Meta’s Latest Dataset to Train Speech Recognition Engines on ‘Groups’ of Speakers
In 2023, Siri still hasn’t managed to understand certain commands, despite the significant progress made in generative AI systems. The synthetic assistants on our smartphones are still as ineffective at hearing as they were in 2011. Fortunately, Meta AI has created a new dataset that could enhance the capabilities of automatic speech recognition (ASR) tools by grouping speech at the “utterance level.”
Meta has long sought to improve the performance of ASRs by teaching them to train without transcripts, recognize more than 4,000 spoken languages, and even read lips with higher skill than human experts. However, many of the datasets used to train ASR models are organized by demographic—age group, gender, nationality, English accent—which limits the variation in pronunciation with which the models are trained, ultimately preventing their performance from understanding a broad cross-section of users. .
To get around this, Meta AI has developed a data set that is instead based on an expression clustering method. “Instead of partitioning the dataset based on speaker demographics… our proposed algorithm clusters speech at the utterance level,” the Meta AI team explained in a Wednesday blog post. “One cluster contains similar utterances from a different group of speakers. We can then train our model using different clusters and use fairness datasets to measure how the model affects outcomes in different populations.”

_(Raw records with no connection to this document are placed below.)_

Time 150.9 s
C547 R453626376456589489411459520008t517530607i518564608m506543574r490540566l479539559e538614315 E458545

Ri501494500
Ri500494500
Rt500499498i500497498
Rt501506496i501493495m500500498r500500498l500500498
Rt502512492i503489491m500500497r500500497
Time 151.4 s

Meta’s resulting dataset contains just over 27,000 command phrases collected from 595 paid US volunteers. Their talks revolved around seven main themes—music, capture, utilities, notification management, messaging, calls, and dictation—which other researchers can then use to train their own models and digital assistants. Prompts included asking speakers how they would do a voice search for a song or make plans with friends and deciding on a meeting place.
To evaluate this new system, Meta first trained a model on publicly available English Facebook videos. The researchers then evaluated the model using two other datasets: Casual Conversations v1, published by Meta in 2021, and an “anonymized dataset collected from ASR’s data provider,” which contains 48,000 conversations from 867 individuals.

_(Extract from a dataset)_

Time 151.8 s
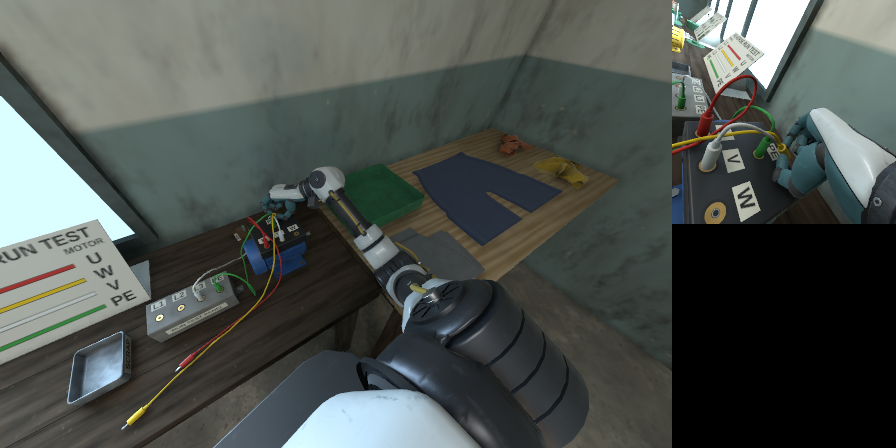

Initial results proved promising, with model performance improving “for all demographics across our evaluation datasets, although by far the biggest gains are for adding accents,” according to the blog. Overall, ASR performance improved by 10 percent with the clustering method, and big gains also came from the 66-85 demographic, a traditionally underrepresented demographic in the voice command space.
“The algorithm we propose is part of Meta’s long-term focus on responsible artificial intelligence and just one part of our holistic approach to solving fairness problems,” the researchers wrote. In the future, the team will study adapting the system to other languages.